Military Aircraft Survivability
This extended section of the book can be found on the Web site www. cambridge .org/Kundu and presents a typical military turbofan survivability consideration in the following subsections.
15.10.1 Military Emergency Escape
The subsection introduces a typical ejection seat and ejection sequences as a survivability issue with the following figures.
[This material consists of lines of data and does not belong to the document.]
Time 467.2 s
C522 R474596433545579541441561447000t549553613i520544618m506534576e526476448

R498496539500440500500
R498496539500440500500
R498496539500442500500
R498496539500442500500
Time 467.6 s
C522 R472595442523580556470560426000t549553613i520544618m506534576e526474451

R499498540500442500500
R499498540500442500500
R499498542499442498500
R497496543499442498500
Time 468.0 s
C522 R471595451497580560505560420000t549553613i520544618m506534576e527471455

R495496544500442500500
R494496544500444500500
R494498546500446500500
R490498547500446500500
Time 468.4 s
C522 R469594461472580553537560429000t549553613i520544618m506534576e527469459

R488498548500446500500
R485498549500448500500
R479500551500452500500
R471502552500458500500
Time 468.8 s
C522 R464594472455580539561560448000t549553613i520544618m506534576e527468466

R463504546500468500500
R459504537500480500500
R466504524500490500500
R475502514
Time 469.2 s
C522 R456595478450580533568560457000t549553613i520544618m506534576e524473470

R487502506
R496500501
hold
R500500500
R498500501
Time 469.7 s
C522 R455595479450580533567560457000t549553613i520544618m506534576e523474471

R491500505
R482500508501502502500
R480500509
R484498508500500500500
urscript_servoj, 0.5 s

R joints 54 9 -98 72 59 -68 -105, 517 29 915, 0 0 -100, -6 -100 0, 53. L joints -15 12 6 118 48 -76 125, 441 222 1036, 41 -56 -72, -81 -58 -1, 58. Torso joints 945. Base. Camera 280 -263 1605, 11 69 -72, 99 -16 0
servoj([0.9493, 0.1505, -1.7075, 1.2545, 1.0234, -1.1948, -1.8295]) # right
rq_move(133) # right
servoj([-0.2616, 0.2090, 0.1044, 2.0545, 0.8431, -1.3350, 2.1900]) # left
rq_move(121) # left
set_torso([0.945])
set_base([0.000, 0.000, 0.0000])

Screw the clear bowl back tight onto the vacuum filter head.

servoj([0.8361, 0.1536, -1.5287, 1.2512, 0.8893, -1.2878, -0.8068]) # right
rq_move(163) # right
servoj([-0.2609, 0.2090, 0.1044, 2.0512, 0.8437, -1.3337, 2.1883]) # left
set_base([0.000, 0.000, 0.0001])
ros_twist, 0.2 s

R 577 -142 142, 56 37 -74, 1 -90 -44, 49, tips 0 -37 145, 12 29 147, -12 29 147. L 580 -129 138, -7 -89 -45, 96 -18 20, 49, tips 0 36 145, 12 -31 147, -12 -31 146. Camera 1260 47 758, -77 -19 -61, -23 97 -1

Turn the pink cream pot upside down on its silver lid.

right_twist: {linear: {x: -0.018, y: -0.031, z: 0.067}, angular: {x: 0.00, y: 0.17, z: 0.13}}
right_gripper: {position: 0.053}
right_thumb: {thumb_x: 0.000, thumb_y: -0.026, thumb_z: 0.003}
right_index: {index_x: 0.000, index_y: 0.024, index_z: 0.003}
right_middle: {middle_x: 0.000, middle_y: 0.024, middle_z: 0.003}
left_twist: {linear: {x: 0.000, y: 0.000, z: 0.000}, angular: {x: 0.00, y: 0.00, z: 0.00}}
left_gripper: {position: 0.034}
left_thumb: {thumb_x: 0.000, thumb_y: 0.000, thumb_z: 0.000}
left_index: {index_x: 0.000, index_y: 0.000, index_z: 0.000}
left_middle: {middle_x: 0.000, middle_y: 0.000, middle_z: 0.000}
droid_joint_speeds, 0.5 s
Figure 15.42. Typical military aircraft ejection seat Figure 15.43. Typical ejection sequence
Figure 15.44. Typical ejection sequence showing separation of seat and parachute deployment
15.10.2 Military Aircraft Stealth Consideration
The subsection introduces various military aircraft stealth considerations and strategies as survivability issues. It covers system integration of operational needs before, during, and after combat (e. g., audio-visual detection, radar signature, heat signature, on-board passive system, use of defensive aids, secure communication, onboard stand-alone navigational system, and returning to home base).
15.10.3 Low Observable (LO) Aircraft Configuration
The subsection deals with military aircraft typical stealth considerations issues such as heat and radar signature suppression as survivability issues. Following are the figures in this subsection.
Figure 15.45. Typical comparisons of radar signatures (sphere versus stealth aircraft)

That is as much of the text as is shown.